Super Storm Sandy forced climate change into the headlines, and the President highlighted its urgency in the State of the Union address. But most people have watched the figurative climate storm brewing for awhile.
Last year was the hottest year on record in the United States, and from the near-record low levels on the Mississippi River, to the terrible wildfires in the West, droughts that swept more than half the country have taken an enormous toll. Coastal erosion and destruction have worsened from Alaska to the East Coast, and every region will suffer ill effects from a warming climate. Scientists and economists predict the costs of new and more severe weather patterns will continue to rise. So, what can we do?
First, it’s helpful to understand where greenhouse gas emissions — which at current levels are accelerating climate change — come from. Here’s a breakdown of ghg emissions in the U.S. by source.
Second, there are simple steps we can all take to reduce our carbon footprint. Many of them save money and are better for our health — walking or choosing local activities instead of driving, cutting energy waste around the house, or reusing items around the house instead of buying new ones. Other steps such as installing solar panels or buying a more efficient vehicle can cost money upfront, but are often good investments that save money over the long haul.
And finally, we can call on our government and private industry to reduce carbon emissions and invest in cleaner, more efficient technologies. Most major companies now have carbon reduction targets, and fuel economy standards finalized last year will help curb emissions from vehicles.

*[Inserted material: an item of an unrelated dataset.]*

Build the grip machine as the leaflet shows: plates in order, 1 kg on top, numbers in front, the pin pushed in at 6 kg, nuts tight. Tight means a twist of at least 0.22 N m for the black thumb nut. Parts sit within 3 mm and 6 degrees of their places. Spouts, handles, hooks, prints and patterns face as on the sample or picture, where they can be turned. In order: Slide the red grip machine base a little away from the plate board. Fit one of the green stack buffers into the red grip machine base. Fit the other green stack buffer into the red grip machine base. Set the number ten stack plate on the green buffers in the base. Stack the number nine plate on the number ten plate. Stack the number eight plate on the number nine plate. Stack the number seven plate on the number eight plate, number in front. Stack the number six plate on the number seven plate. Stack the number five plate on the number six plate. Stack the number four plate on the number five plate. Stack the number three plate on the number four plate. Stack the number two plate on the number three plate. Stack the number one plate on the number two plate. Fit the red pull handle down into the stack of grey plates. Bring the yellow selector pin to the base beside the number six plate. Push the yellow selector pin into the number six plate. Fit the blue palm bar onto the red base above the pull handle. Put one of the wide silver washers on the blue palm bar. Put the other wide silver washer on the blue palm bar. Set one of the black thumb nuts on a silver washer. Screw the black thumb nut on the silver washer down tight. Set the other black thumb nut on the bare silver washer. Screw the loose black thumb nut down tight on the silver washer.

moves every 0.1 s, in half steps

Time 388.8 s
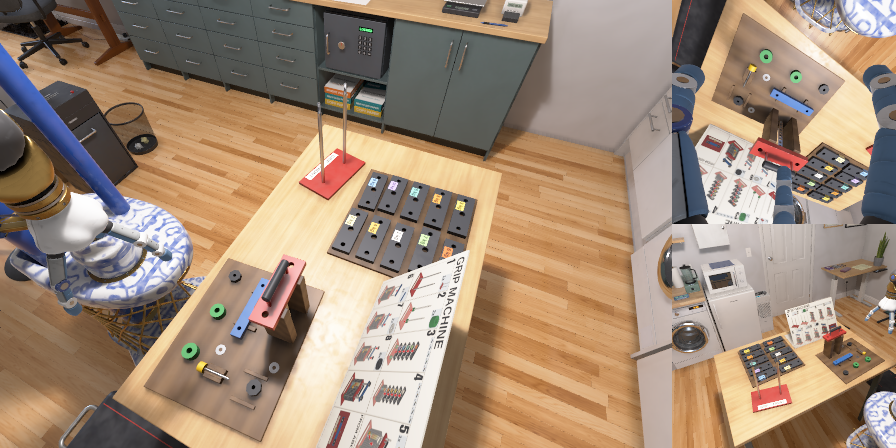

But power plants in the electric sector constitute 40 percent of emissions and will have to reduce those to put us on a path that limits the worst climate change damage. The Environmental Protection Agency has the opportunity to complete new emission limits from power plants during the coming year, and we will keep you up to date on this effort.
The good news is that there are very cost-effective ways to address climate change both through public policy and private initiative. While there may be costs to address climate change, the costs of inaction are likely to be much higher.